The most common theory is that the Feast of Fools acted as a social “safety valve.” The subdeacons and junior clergy lived lives of poverty and strict obedience, often serving arrogant and wealthy superiors. The feast allowed them to vent their frustrations in a controlled, temporary environment. By permitting the world to be turned upside down for a single day, the authorities ensured it would remain right-side-up for the other 364. The temporary chaos reinforced the daily order.
There was also a theological justification, rooted in the words of the Magnificat (Luke 1:52): “He has brought down the mighty from their thrones and has lifted up the humble.” The feast was a living reminder that all earthly power is temporary and that in the eyes of God, the last shall be first. It was a performative act of humility for the powerful, who had to endure being mocked by their inferiors.

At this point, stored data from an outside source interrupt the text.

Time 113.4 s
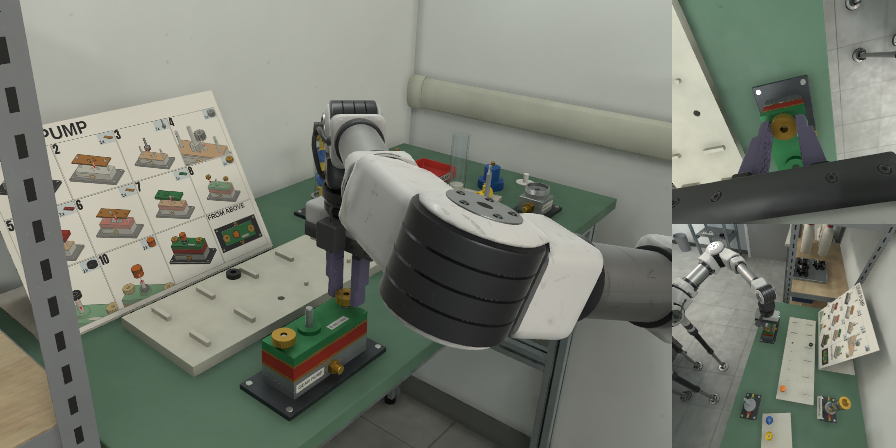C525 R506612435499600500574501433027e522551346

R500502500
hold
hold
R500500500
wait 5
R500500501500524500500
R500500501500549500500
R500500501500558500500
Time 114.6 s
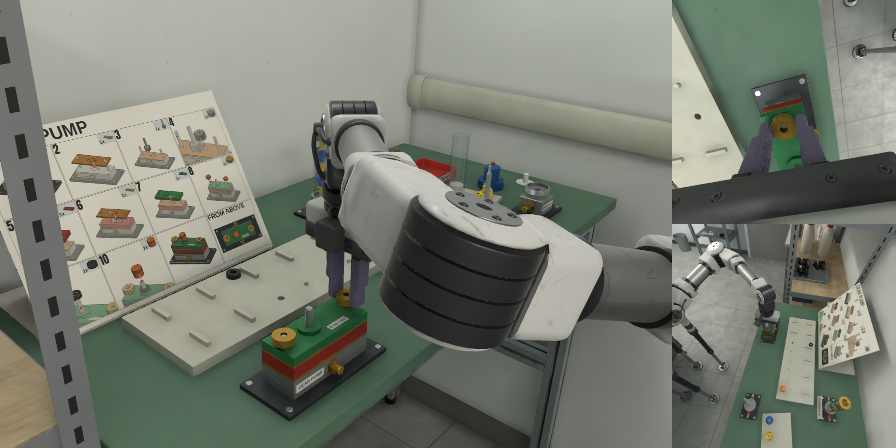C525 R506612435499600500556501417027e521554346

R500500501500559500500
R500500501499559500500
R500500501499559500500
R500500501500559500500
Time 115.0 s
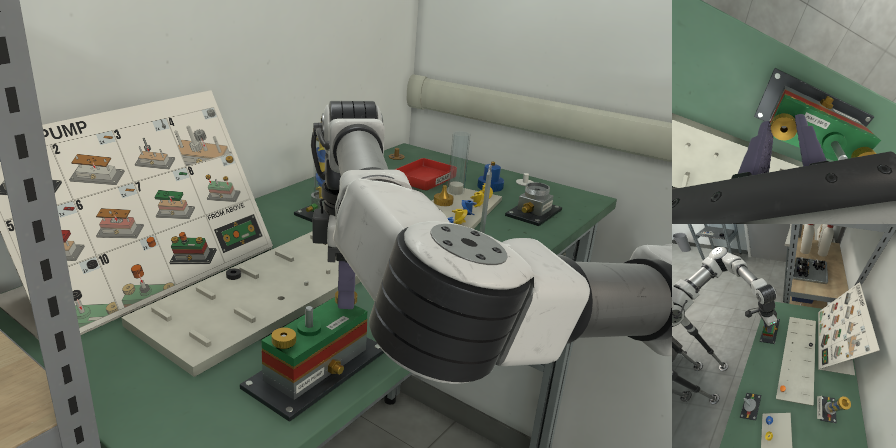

Finally, the festival likely had pre-Christian roots, echoing the Roman festival of Saturnalia. During Saturnalia, a winter solstice celebration, slaves were served by their masters, gambling was permitted, and a “King of Saturnalia” presided over the fun, similar to the Lord of Misrule. The Feast of Fools was, in many ways, the Christian successor to this ancient tradition of winter role-reversal.
The Inevitable Backlash
As the centuries wore on, the official tolerance for the Feast of Fools began to fray. What was once seen as a harmless release of tension was increasingly viewed as genuinely blasphemous and a threat to public order.
Church councils began to condemn the practice with growing frequency. The Council of Basel in 1431 officially forbade it, though the tradition proved difficult to stamp out. The 1445 letter from Paris shows that the hierarchy was losing its patience. The line between sanctioned fun and outright sacrilege was becoming too thin.
The final blow came with the Protestant Reformation in the 16th century. For reformers like Martin Luther and John Calvin, the Feast of Fools was not a quirky tradition; it was definitive proof of the corruption, decadence, and godlessness of the Catholic Church. In the face of such criticism, the Catholic Church itself, during its own Counter-Reformation, sought to clean house, promoting greater decorum, piety, and control. The wild, unpredictable Feast of Fools had no place in this new, more austere world.
By the end of the 16th century, the feast had largely vanished, surviving only in fragmented folk traditions. The sanctioned chaos was over. Yet, its memory serves as a vital reminder that the medieval world was not the monolithic, perpetually grim, and pious society it is often imagined to be. It was a place of complexity, contradiction, and profound human impulses, where for one wild day each year, even a fool could be king.